Thursday, October 2, 2008

python and sweet cherrypy

I've been doing a lot of python sever-side programming lately, and I really like it. One diamond in the rough I've found is Cherrypy (http://www.cherrypy.com). Cherrypy is a very lightweight and pythonic web framework that does the bare-minimum needed to get you up and running with a model/view controller framework. After that its all up to you and it pretty much stays out of your way.
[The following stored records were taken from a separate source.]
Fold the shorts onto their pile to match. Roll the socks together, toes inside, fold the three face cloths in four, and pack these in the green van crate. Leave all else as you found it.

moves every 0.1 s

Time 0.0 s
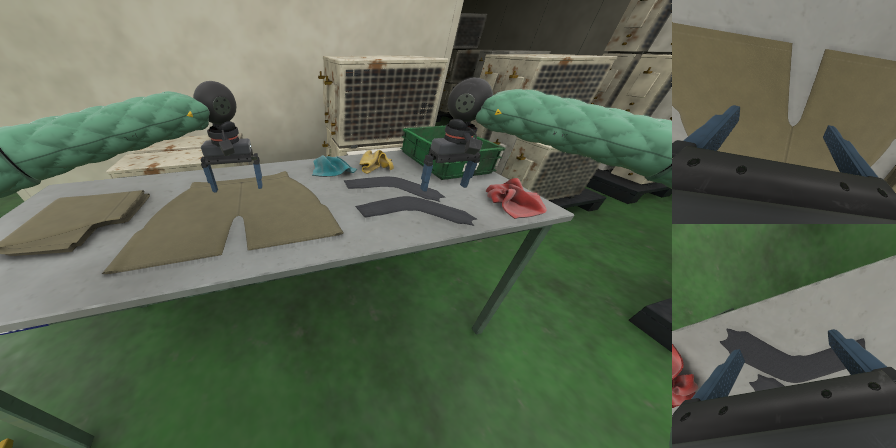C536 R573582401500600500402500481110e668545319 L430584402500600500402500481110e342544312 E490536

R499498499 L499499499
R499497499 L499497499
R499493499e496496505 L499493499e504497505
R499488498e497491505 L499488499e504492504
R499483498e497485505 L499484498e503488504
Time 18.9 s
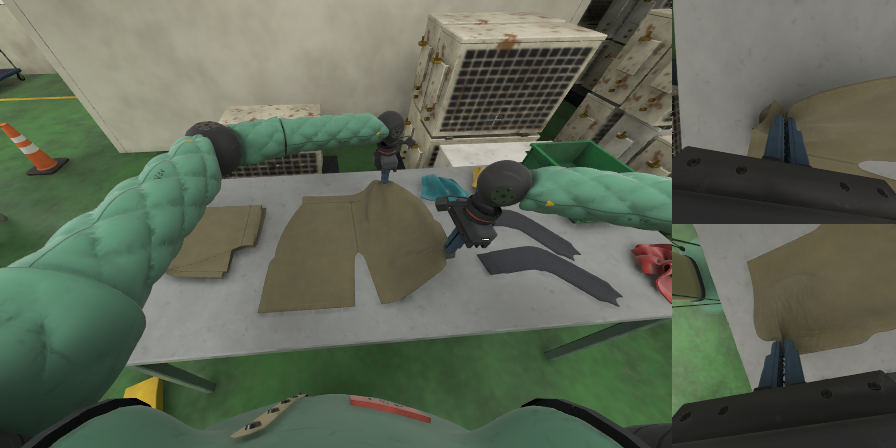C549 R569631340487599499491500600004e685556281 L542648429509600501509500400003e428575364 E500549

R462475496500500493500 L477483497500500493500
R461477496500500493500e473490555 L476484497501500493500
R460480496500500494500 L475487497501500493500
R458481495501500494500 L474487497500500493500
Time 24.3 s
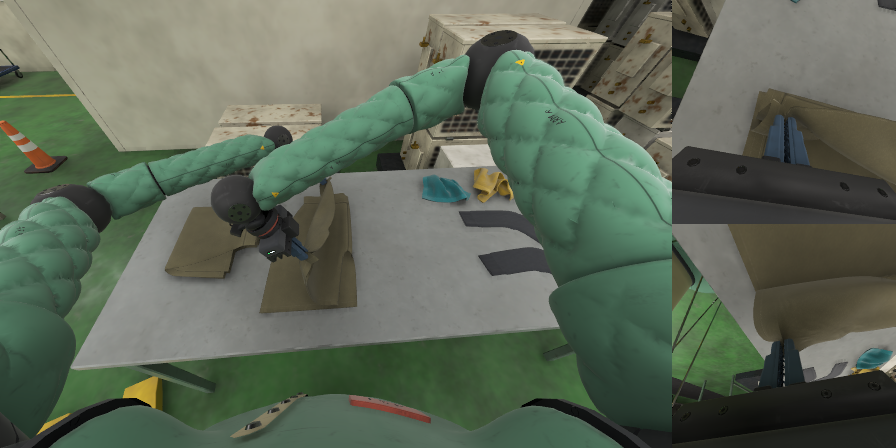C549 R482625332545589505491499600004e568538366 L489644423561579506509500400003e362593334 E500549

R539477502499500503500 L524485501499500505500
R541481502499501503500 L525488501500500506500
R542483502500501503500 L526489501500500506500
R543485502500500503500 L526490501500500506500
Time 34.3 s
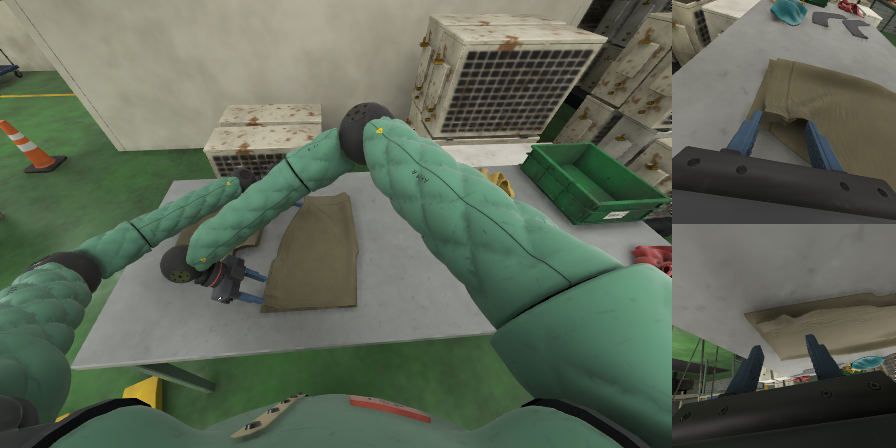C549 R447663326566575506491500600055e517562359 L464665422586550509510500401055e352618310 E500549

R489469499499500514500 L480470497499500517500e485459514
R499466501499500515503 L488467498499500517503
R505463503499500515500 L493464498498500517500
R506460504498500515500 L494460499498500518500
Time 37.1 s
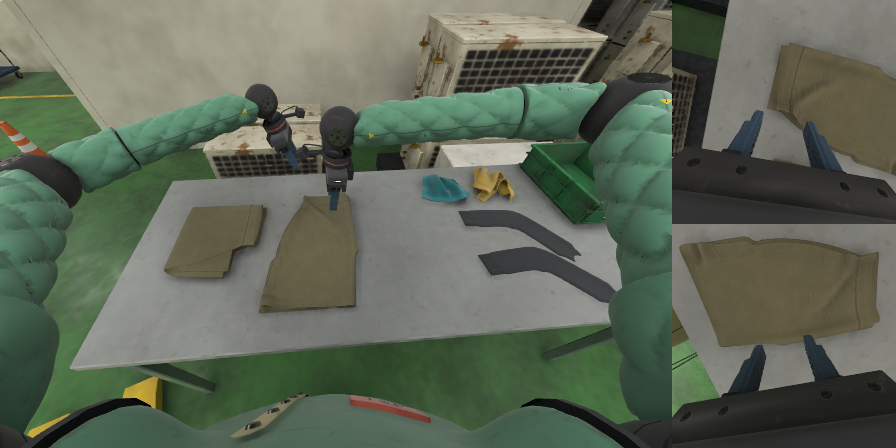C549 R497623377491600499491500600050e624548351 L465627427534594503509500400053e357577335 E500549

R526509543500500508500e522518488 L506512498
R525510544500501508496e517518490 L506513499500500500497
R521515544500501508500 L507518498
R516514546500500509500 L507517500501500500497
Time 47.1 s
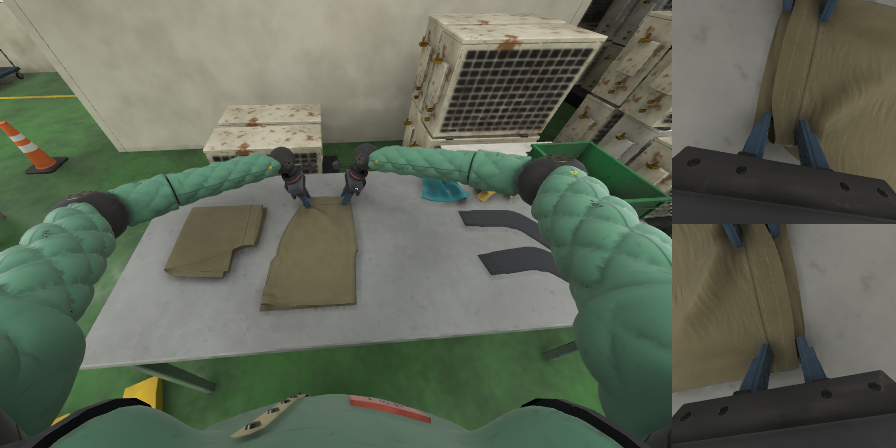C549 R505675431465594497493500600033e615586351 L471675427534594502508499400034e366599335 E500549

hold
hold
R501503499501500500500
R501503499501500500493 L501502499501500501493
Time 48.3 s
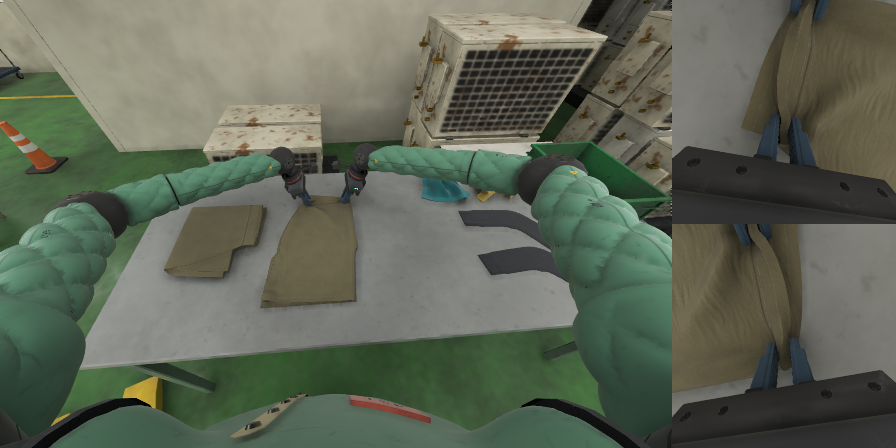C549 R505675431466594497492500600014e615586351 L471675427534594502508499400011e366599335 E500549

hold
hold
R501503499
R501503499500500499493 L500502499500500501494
At its basic cherrypy is really just an application. They do include an http server that runs pretty well, and you can also run your app as a mod_wsgi or mod_python app.

Lets write hello world:

import cherrypy

class HelloWorld(object):
def index(self):
return "Hello World!"
index.exposed = True

cherrypy.quickstart(HelloWorld())

running this piece of code you see:

[02/Oct/2008:06:55:40] ENGINE Listening for SIGHUP.
[02/Oct/2008:06:55:40] ENGINE Listening for SIGTERM.
[02/Oct/2008:06:55:40] ENGINE Listening for SIGUSR1.
[02/Oct/2008:06:55:40] ENGINE Bus STARTING
CherryPy Checker:
The Application mounted at '' has an empty config.

[02/Oct/2008:06:55:40] ENGINE Started monitor thread '_TimeoutMonitor'.
[02/Oct/2008:06:55:40] ENGINE Started monitor thread 'Autoreloader'.
[02/Oct/2008:06:55:41] ENGINE Serving on 127.0.0.1:8080
[02/Oct/2008:06:55:41] ENGINE Bus STARTED

and going to http://127.0.0.1:8080/ you see "hello world".

Thats pretty much it.




I know I know, a lot of you are saying "Wait, why would I use this over something like JEE and rails that does all this majic for me?" There is no shortage of "out of the box" web frameworks that promise a "build your app in hours" magic


I've been using web frameworks going on 9 years, everything from JEE (Jboss), Ruby on Rails, and even Django. And they are all great. The probem is they are opinionated. To try and remove responsibilities from the developer they make decisions for you, for example:

  1. How they create and commit your db session between requests
  2. How many db sessions you can have.
  3. View rendering technologies
  4. which ORM to use
The list goes on and on. And if you are using one of these frameworks you are enjoing all these "freebies" if you agree to follow the opinion and rules set by the framework. However, the moment you have to go against one of these "pre-decisions" you can find yourself wrestling with the framework. Just try to extend RoR to have multiple db sessions. Or JBoss to use a "share nothing" architecture. I usually find these issues come out when addressing scaling issues specific to your user behavior.

With cherrypy's "minimal" architecture you are free to pretty much do what you want, but you have to do it. You decide how db sessions are opened and closed before and after requests, or how your controllers are stuctured. Its all up to you. And the interesting thing is when you start doing many of the "freebies" your self, you find you you weren't getting as much for free as you thought.